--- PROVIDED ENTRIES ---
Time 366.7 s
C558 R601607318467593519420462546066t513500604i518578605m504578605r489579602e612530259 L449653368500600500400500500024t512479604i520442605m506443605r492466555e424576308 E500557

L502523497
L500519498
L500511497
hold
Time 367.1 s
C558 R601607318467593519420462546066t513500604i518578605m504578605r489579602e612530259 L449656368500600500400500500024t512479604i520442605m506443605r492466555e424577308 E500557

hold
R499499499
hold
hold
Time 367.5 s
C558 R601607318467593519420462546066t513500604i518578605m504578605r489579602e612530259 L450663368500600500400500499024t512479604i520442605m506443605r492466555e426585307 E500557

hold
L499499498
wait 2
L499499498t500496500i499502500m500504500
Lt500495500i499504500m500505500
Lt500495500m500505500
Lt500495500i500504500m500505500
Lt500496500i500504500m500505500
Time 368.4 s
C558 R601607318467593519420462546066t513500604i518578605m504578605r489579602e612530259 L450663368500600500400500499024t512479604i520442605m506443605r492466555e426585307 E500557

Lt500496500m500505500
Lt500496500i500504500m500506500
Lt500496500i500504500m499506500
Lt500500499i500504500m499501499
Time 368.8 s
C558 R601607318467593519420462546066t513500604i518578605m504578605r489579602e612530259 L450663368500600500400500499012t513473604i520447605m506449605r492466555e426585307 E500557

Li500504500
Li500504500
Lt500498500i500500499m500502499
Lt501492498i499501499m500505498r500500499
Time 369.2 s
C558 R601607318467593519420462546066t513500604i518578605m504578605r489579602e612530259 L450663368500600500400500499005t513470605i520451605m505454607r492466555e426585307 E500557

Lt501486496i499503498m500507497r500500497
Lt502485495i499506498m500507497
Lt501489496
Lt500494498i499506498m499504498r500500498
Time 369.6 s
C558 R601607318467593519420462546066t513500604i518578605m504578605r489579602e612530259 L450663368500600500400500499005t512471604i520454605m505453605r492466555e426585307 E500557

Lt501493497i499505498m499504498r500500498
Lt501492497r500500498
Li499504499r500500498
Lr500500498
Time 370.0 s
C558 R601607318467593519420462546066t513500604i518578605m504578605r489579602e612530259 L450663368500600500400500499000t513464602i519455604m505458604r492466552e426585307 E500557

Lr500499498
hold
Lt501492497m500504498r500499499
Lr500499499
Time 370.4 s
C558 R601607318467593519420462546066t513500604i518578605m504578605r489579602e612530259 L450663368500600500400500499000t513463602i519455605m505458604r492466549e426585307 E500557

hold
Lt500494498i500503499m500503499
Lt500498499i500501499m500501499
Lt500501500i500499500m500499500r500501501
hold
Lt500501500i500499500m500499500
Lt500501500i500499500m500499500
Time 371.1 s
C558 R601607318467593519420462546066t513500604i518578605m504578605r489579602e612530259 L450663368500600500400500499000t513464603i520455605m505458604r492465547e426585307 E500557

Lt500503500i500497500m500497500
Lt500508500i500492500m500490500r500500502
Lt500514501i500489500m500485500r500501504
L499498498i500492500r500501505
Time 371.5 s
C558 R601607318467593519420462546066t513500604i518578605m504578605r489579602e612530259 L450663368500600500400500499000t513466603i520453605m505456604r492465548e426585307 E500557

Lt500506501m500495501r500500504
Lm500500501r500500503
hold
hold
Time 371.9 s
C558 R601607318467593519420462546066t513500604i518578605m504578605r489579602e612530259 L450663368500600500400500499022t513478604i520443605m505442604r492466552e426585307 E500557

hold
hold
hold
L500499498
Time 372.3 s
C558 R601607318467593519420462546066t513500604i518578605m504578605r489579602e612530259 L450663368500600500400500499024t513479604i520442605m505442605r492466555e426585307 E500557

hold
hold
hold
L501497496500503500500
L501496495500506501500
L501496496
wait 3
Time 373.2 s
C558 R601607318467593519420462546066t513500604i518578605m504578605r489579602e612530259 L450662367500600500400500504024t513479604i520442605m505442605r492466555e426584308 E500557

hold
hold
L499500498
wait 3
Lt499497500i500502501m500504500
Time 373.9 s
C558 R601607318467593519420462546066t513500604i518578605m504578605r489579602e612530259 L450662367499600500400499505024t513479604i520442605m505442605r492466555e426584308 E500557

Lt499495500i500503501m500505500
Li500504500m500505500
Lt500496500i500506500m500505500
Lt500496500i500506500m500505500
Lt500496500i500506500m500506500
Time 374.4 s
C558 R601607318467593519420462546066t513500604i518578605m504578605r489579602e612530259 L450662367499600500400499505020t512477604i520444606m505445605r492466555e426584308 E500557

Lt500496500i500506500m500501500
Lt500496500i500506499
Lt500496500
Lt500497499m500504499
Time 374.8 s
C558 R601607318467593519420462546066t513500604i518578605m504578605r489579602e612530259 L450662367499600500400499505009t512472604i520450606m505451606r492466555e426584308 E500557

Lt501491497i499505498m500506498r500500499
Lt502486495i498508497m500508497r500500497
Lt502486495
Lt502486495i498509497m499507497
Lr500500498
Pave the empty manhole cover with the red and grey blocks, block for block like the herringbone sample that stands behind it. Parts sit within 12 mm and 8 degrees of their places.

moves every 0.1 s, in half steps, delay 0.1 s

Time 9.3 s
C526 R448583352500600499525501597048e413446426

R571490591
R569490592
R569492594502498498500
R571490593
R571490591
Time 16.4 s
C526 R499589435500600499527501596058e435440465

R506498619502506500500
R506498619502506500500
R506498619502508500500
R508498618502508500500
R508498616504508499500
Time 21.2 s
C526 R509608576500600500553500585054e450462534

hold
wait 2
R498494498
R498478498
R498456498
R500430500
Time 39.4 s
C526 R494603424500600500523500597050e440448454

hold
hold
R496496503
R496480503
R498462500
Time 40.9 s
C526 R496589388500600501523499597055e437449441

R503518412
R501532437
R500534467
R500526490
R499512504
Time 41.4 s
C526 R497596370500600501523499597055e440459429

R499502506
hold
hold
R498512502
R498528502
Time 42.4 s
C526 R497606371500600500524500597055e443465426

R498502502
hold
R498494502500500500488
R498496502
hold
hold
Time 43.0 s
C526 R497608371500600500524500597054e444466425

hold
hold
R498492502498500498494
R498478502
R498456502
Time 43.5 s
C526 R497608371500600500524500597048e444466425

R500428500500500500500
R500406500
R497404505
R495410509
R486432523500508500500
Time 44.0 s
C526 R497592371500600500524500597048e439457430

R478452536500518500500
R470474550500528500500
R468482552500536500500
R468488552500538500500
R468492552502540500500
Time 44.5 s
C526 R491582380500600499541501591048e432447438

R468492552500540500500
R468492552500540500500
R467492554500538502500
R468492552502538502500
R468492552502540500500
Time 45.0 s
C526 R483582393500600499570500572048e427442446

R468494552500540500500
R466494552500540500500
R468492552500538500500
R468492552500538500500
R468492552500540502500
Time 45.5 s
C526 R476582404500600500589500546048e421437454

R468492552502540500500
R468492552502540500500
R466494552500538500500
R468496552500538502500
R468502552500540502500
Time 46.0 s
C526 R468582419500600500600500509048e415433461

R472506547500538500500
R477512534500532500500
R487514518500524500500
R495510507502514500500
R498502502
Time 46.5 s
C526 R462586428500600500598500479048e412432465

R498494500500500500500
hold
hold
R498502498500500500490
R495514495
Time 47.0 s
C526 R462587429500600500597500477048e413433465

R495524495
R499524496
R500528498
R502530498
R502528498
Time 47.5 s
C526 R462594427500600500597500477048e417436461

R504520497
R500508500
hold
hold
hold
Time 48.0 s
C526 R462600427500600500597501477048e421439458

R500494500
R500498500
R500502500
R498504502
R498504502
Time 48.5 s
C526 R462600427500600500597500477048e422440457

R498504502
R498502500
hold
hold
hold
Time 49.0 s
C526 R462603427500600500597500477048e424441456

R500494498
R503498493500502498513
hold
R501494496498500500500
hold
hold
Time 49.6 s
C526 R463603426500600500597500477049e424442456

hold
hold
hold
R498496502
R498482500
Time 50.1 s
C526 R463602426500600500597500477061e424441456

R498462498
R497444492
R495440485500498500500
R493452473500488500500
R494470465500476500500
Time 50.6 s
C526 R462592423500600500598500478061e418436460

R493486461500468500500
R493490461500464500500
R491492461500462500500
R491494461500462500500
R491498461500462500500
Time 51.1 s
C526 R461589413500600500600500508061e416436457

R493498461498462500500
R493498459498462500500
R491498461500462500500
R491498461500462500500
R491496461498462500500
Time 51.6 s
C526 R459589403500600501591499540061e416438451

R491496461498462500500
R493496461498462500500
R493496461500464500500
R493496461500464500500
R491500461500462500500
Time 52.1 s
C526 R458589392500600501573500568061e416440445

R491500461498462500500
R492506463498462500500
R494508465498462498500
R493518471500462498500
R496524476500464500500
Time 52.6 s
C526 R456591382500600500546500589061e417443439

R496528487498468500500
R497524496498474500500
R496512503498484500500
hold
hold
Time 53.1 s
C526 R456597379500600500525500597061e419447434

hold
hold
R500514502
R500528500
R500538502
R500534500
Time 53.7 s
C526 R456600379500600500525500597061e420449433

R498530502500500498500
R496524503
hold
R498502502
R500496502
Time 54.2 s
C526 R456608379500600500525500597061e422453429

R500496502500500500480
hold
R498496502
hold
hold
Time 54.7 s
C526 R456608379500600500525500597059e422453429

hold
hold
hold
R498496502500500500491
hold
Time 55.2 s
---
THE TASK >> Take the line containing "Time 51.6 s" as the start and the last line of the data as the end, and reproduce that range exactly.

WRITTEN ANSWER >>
Time 51.6 s
C526 R459589403500600501591499540061e416438451

R491496461498462500500
R493496461498462500500
R493496461500464500500
R493496461500464500500
R491500461500462500500
Time 52.1 s
C526 R458589392500600501573500568061e416440445

R491500461498462500500
R492506463498462500500
R494508465498462498500
R493518471500462498500
R496524476500464500500
Time 52.6 s
C526 R456591382500600500546500589061e417443439

R496528487498468500500
R497524496498474500500
R496512503498484500500
hold
hold
Time 53.1 s
C526 R456597379500600500525500597061e419447434

hold
hold
R500514502
R500528500
R500538502
R500534500
Time 53.7 s
C526 R456600379500600500525500597061e420449433

R498530502500500498500
R496524503
hold
R498502502
R500496502
Time 54.2 s
C526 R456608379500600500525500597061e422453429

R500496502500500500480
hold
R498496502
hold
hold
Time 54.7 s
C526 R456608379500600500525500597059e422453429

hold
hold
hold
R498496502500500500491
hold
Time 55.2 s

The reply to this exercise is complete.